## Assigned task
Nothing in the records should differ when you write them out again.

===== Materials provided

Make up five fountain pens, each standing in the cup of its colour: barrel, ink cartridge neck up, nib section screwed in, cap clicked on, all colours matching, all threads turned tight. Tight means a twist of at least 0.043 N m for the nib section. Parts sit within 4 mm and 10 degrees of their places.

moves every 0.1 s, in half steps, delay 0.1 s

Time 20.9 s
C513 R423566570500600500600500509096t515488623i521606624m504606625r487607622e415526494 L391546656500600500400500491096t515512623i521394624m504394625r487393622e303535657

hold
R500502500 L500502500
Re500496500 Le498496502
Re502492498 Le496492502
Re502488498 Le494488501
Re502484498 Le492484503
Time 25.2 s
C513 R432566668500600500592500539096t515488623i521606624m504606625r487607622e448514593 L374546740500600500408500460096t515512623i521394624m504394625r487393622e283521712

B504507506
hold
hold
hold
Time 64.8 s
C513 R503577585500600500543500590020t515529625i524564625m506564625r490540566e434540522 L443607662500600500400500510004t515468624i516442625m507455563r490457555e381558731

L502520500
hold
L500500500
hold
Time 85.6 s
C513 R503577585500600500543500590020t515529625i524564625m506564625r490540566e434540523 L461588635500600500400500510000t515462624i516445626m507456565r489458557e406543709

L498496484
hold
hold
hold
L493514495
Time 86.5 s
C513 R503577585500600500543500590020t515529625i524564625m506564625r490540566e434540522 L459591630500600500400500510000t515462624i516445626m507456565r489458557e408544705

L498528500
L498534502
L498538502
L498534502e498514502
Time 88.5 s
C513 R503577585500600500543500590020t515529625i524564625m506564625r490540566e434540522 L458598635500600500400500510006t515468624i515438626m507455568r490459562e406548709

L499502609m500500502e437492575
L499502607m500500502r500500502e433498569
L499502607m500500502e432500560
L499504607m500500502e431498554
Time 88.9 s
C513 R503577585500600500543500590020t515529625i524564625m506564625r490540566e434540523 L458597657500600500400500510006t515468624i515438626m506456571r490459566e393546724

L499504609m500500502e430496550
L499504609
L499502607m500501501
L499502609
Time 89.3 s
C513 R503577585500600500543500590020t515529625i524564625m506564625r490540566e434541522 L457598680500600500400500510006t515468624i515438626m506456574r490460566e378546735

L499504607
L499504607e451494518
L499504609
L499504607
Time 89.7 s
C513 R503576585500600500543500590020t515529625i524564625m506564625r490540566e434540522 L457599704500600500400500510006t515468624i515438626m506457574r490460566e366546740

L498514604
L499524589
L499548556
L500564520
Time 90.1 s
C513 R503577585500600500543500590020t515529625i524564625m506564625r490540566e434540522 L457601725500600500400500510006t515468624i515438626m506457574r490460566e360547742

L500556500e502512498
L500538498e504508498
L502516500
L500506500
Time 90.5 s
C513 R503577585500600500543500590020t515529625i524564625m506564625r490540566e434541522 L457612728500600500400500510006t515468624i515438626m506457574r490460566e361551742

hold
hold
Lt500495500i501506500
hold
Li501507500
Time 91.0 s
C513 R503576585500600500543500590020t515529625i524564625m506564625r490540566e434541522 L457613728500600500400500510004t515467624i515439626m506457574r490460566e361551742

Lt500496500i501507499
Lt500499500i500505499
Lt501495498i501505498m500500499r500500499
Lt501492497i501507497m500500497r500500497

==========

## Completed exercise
Make up five fountain pens, each standing in the cup of its colour: barrel, ink cartridge neck up, nib section screwed in, cap clicked on, all colours matching, all threads turned tight. Tight means a twist of at least 0.043 N m for the nib section. Parts sit within 4 mm and 10 degrees of their places.

moves every 0.1 s, in half steps, delay 0.1 s

Time 20.9 s
C513 R423566570500600500600500509096t515488623i521606624m504606625r487607622e415526494 L391546656500600500400500491096t515512623i521394624m504394625r487393622e303535657

hold
R500502500 L500502500
Re500496500 Le498496502
Re502492498 Le496492502
Re502488498 Le494488501
Re502484498 Le492484503
Time 25.2 s
C513 R432566668500600500592500539096t515488623i521606624m504606625r487607622e448514593 L374546740500600500408500460096t515512623i521394624m504394625r487393622e283521712

B504507506
hold
hold
hold
Time 64.8 s
C513 R503577585500600500543500590020t515529625i524564625m506564625r490540566e434540522 L443607662500600500400500510004t515468624i516442625m507455563r490457555e381558731

L502520500
hold
L500500500
hold
Time 85.6 s
C513 R503577585500600500543500590020t515529625i524564625m506564625r490540566e434540523 L461588635500600500400500510000t515462624i516445626m507456565r489458557e406543709

L498496484
hold
hold
hold
L493514495
Time 86.5 s
C513 R503577585500600500543500590020t515529625i524564625m506564625r490540566e434540522 L459591630500600500400500510000t515462624i516445626m507456565r489458557e408544705

L498528500
L498534502
L498538502
L498534502e498514502
Time 88.5 s
C513 R503577585500600500543500590020t515529625i524564625m506564625r490540566e434540522 L458598635500600500400500510006t515468624i515438626m507455568r490459562e406548709

L499502609m500500502e437492575
L499502607m500500502r500500502e433498569
L499502607m500500502e432500560
L499504607m500500502e431498554
Time 88.9 s
C513 R503577585500600500543500590020t515529625i524564625m506564625r490540566e434540523 L458597657500600500400500510006t515468624i515438626m506456571r490459566e393546724

L499504609m500500502e430496550
L499504609
L499502607m500501501
L499502609
Time 89.3 s
C513 R503577585500600500543500590020t515529625i524564625m506564625r490540566e434541522 L457598680500600500400500510006t515468624i515438626m506456574r490460566e378546735

L499504607
L499504607e451494518
L499504609
L499504607
Time 89.7 s
C513 R503576585500600500543500590020t515529625i524564625m506564625r490540566e434540522 L457599704500600500400500510006t515468624i515438626m506457574r490460566e366546740

L498514604
L499524589
L499548556
L500564520
Time 90.1 s
C513 R503577585500600500543500590020t515529625i524564625m506564625r490540566e434540522 L457601725500600500400500510006t515468624i515438626m506457574r490460566e360547742

L500556500e502512498
L500538498e504508498
L502516500
L500506500
Time 90.5 s
C513 R503577585500600500543500590020t515529625i524564625m506564625r490540566e434541522 L457612728500600500400500510006t515468624i515438626m506457574r490460566e361551742

hold
hold
Lt500495500i501506500
hold
Li501507500
Time 91.0 s
C513 R503576585500600500543500590020t515529625i524564625m506564625r490540566e434541522 L457613728500600500400500510004t515467624i515439626m506457574r490460566e361551742

Lt500496500i501507499
Lt500499500i500505499
Lt501495498i501505498m500500499r500500499
Lt501492497i501507497m500500497r500500497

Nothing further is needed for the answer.